Location: Plant, Soil and Nutrition ResearchTitle: Genotypic recognition and spatial responses by rice roots Author
Submitted to: Proceedings of the National Academy of Sciences
Publication Type: Peer Reviewed Journal
Publication Acceptance Date: 10/24/2012
Publication Date: 1/4/2013
Citation: Suqin, F., Clark, R., Zheng, Y., Iyer-Pascuzzi, A.S., Weitz, J., Kochian, L.V., Edelsbrunner, H., Liao, H., Benfey, P. 2013. Genotypic recognition and spatial responses by rice roots. Proceedings of the National Academy of Sciences. 110(7):2670-2675. Interpretive Summary: There is a growing realization by agricultural researchers about the importance of root systems to crop traits such as nutrient and water acquisition and utilization, and plant-plant interactions in the field. It has been shown in many studies that when two plants that are different plant species are grown close to each other, they can influence the growth of the other plant. It has been suggested there is a genetic and biochemical component to this interaction. In this study, two rice plants that were either the same cultivar or two different cultivars were grown near each other in a transparent gel system. The root systems were imaged and the images reconstructed to depict the entire root system architecture in 3 dimensions. When two rice plants of the same cultivar were grown next to each other, the root systems overlapped to a much higher degree than for root systems from two different rice cultivars. Further experimentation showed that the root interactions did not involve the shoots of each plant, suggesting the roots were communicating with each other. Subsequent work showed this was the case and the interaction appears to be due to interactions through the root tips of roots growing in close proximity. The study also looked at root interactions with physical objects and this appears to involve root recognition of the physical obstruction through physical contact. These findings suggest roots use two different forms of communication: root-root recognition, possibly through the release of chemical compounds from the root tips, and recognition of physical objects in the soil via physical contact with the root. These findings indicate the root tips may be local sensors of the soil environment, which then influences changes in global root architecture. This information will be useful for future studies aimed at designing crop species with root systems that more efficiently grow in the soil, acquire nutrients, and avoid stressful interactions.

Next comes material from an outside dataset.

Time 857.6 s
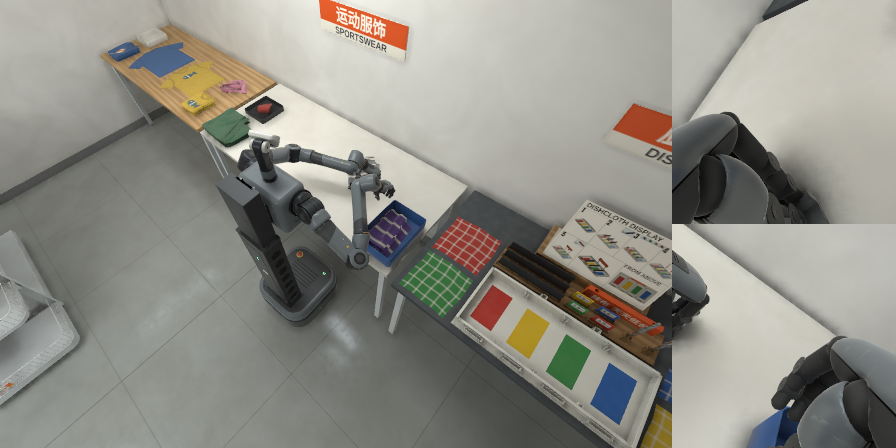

Technical Abstract: Root system growth and development is highly plastic and is influenced by the surrounding environment. Roots frequently grow in heterogeneous environments that include competition from neighboring plants and physical impediments in the rhizosphere. To investigate how planting density and physical objects affect root system growth, we grew rice in a transparent gel system in close proximity with another plant or a physical object. Root systems were imaged and reconstructed in three dimensions. Root-root intersection strength was calculated using quantitative metrics that characterize the extent to which the reconstructed root systems overlap each other. Surprisingly, we found the overlap of root systems of the same genotype was significantly higher than that of root systems of different genotypes. Root systems of the same genotype tended to grow toward each other while those of different genotypes appeared to avoid each other. Shoot separation experiments excluded the possibility of aerial interactions, suggesting root communication. Staggered plantings indicated that interactions likely occur at root tips in close proximity. Recognition of obstacles also occurred through root tips, but through physical contact in a size-dependent manner. These results indicate that root systems use two different forms of communication to recognize objects and alter root architecture: root-root recognition, possibly mediated through root exudates, and root-object recognition mediated by physical contact at the root tips. This suggests that root tips act as local sensors that integrate rhizosphere information into global root architectural changes.